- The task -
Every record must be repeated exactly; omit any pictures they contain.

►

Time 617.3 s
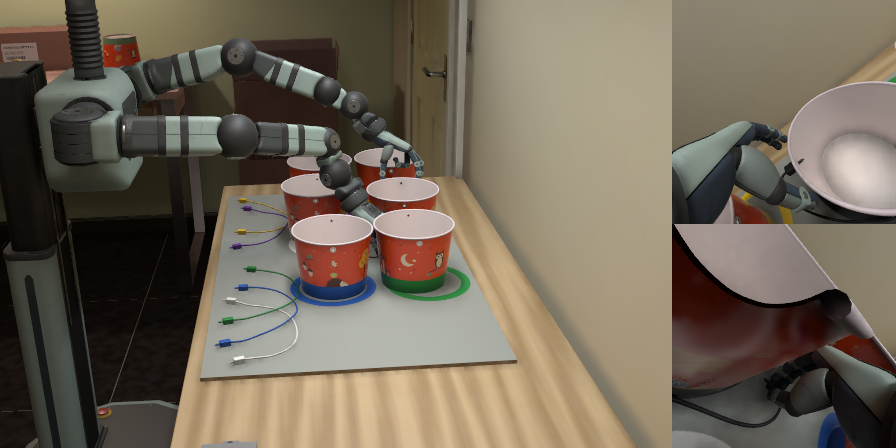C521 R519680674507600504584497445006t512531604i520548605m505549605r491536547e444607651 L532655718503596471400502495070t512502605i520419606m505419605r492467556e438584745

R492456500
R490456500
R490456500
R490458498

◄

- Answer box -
Time 617.3 s
C521 R519680674507600504584497445006t512531604i520548605m505549605r491536547e444607651 L532655718503596471400502495070t512502605i520419606m505419605r492467556e438584745

R492456500
R490456500
R490456500
R490458498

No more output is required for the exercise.